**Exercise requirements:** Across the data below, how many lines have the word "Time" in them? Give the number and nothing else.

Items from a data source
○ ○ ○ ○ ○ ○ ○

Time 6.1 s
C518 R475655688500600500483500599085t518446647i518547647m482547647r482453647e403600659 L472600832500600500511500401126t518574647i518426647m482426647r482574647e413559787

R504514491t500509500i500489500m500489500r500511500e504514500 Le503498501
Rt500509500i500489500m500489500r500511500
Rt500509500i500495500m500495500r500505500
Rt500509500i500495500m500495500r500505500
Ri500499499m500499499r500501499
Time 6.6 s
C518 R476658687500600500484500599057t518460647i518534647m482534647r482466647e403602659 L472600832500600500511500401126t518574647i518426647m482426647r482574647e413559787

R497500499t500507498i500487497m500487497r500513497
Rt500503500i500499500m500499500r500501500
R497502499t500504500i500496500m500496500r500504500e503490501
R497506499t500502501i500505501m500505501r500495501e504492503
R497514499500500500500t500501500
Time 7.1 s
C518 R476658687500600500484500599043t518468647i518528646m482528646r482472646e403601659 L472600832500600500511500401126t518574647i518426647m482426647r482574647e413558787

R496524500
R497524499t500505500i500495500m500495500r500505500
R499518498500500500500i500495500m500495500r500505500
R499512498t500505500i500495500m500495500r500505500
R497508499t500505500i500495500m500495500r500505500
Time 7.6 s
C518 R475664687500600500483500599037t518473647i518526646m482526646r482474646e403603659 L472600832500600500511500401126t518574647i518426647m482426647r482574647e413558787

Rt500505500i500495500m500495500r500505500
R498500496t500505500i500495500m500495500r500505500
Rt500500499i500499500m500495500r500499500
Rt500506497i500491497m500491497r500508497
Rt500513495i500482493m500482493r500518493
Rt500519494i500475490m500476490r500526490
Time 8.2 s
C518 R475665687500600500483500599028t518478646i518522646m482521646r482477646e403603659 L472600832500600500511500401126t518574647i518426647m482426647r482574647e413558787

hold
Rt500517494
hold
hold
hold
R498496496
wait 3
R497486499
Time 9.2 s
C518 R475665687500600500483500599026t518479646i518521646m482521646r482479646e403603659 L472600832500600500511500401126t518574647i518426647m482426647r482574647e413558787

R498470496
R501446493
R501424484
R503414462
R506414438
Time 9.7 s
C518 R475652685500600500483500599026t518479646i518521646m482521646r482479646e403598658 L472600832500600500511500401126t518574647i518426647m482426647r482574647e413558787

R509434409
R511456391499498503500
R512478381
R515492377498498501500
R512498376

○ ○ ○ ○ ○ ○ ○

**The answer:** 7